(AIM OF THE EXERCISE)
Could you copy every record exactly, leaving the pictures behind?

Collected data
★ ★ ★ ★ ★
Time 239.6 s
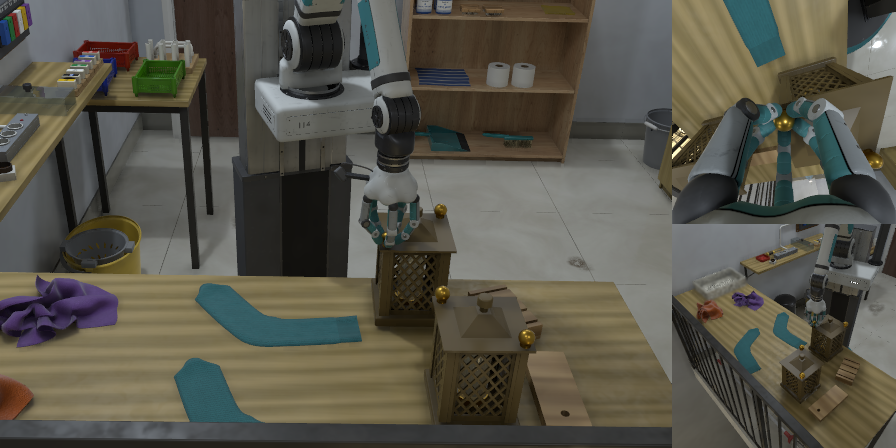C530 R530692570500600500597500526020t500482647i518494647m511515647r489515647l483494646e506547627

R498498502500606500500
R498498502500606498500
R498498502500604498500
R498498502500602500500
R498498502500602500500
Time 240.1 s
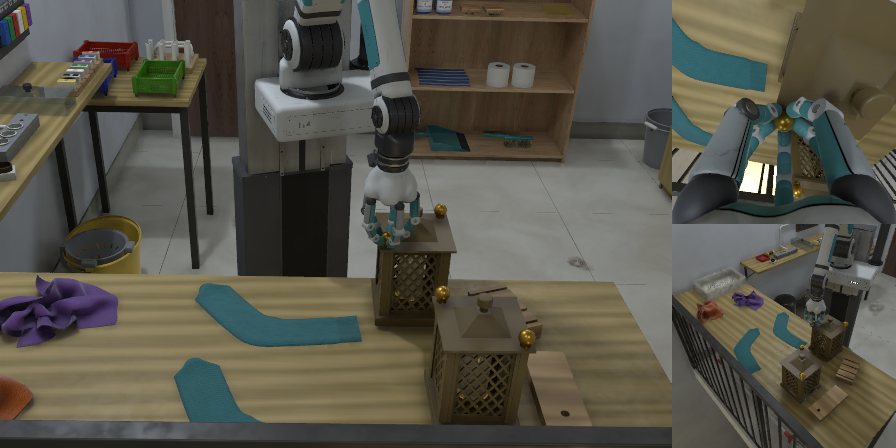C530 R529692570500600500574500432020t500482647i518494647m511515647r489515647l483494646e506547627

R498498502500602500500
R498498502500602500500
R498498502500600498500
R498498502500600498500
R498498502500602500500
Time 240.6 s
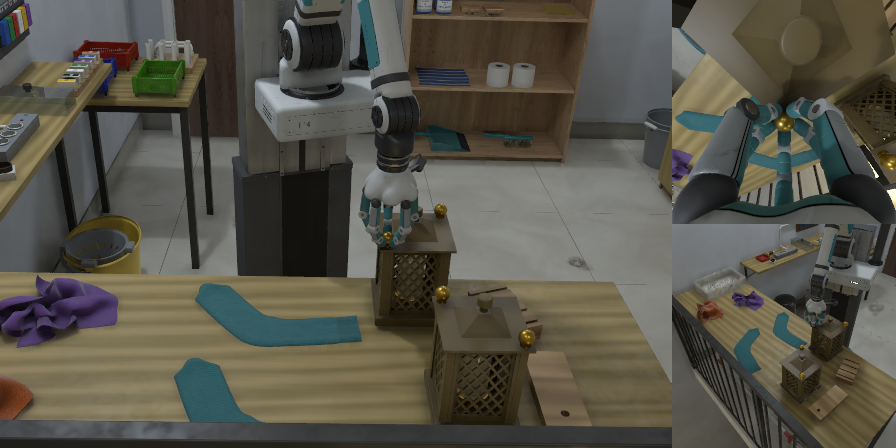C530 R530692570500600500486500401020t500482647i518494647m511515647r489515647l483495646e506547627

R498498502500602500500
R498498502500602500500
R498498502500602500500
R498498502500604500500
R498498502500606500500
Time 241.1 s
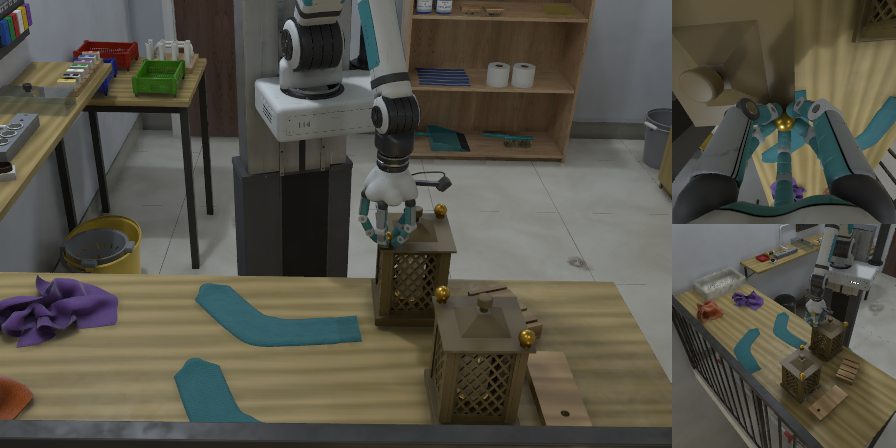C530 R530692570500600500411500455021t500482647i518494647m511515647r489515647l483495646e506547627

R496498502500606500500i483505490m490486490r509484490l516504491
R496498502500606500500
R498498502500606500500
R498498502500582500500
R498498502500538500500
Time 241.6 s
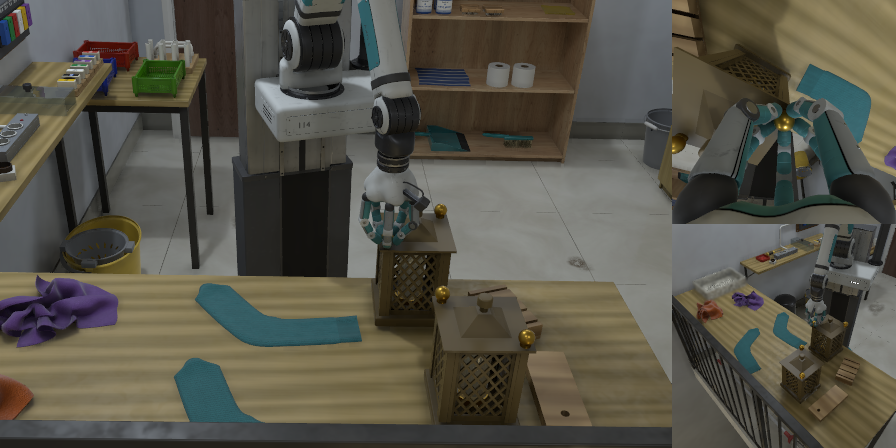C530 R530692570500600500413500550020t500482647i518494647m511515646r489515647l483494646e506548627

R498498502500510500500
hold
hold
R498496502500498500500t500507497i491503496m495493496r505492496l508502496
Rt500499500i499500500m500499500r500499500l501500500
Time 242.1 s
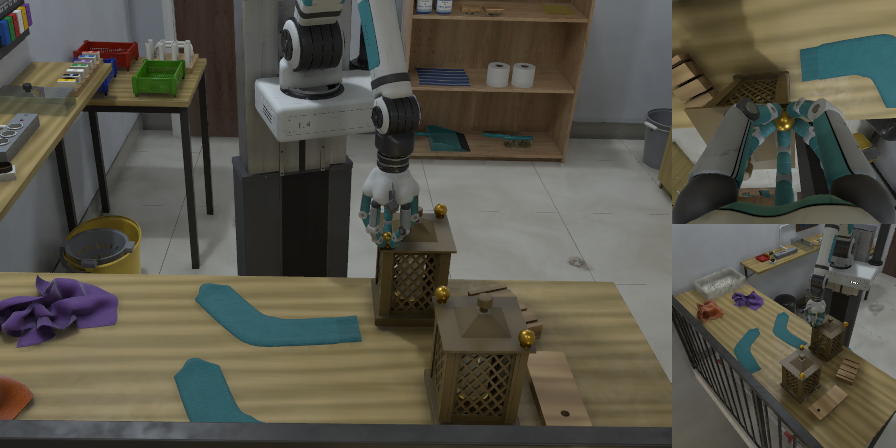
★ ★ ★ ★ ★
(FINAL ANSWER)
Time 239.6 s
C530 R530692570500600500597500526020t500482647i518494647m511515647r489515647l483494646e506547627

R498498502500606500500
R498498502500606498500
R498498502500604498500
R498498502500602500500
R498498502500602500500
Time 240.1 s
C530 R529692570500600500574500432020t500482647i518494647m511515647r489515647l483494646e506547627

R498498502500602500500
R498498502500602500500
R498498502500600498500
R498498502500600498500
R498498502500602500500
Time 240.6 s
C530 R530692570500600500486500401020t500482647i518494647m511515647r489515647l483495646e506547627

R498498502500602500500
R498498502500602500500
R498498502500602500500
R498498502500604500500
R498498502500606500500
Time 241.1 s
C530 R530692570500600500411500455021t500482647i518494647m511515647r489515647l483495646e506547627

R496498502500606500500i483505490m490486490r509484490l516504491
R496498502500606500500
R498498502500606500500
R498498502500582500500
R498498502500538500500
Time 241.6 s
C530 R530692570500600500413500550020t500482647i518494647m511515646r489515647l483494646e506548627

R498498502500510500500
hold
hold
R498496502500498500500t500507497i491503496m495493496r505492496l508502496
Rt500499500i499500500m500499500r500499500l501500500
Time 242.1 s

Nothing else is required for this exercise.